4. Have auto expire of backup files.

I decided on S3 because it was easy, fast and cheap. It also had the ability to set up lifecycle rules so that as files got older, I could move them to glacier or delete them. This removed the need for the backup script to handle the deletion logic. All I needed was a script to send the backup files to Amazon S3 every night.

This is how I did it.

First, sign up with Amazon S3 and generate an Access and Secret keys. This can be done from your account Security Credentials page.

Next, create a bucket. Follow their instructions for how to do this if you don't know how. For the bucket, go to the properties and set the lifecycle rules however you want. For now mine are to send to glacier after 7 days and then delete after 3 months. Glacier is far cheaper than S3 but takes 4-5 hours to recover.
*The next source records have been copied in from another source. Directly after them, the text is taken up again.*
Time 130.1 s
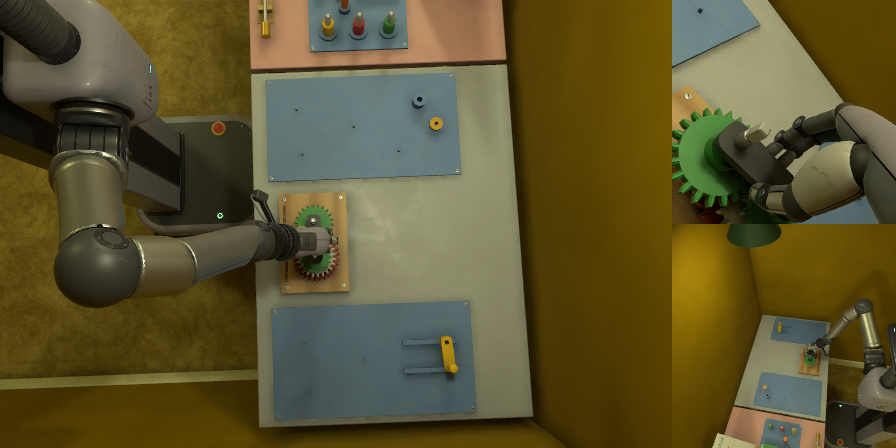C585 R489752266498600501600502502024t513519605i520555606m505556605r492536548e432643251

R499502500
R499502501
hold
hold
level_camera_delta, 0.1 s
Next, install s3cmd which is a command line tool for sending files to S3. If you are on Ubuntu, it is in the apt repo so just type apt-get install s3cmd. You can get more information along with other install methods at http://s3tools.org/s3cmd

Then run s3cmd --configure from the command line of your server and enter your Access and Secret keys. This will store the keys in a config file so that your server can access your S3 account. You can also optionally enter a GPG encryption key. This is separate from the access keys and will be used to encrypt the data before it is sent to S3. Use this if you are very worried about security. By default, your data should be safe unless you make it public. Encrypting sensitive stuff, however, is never a bad idea.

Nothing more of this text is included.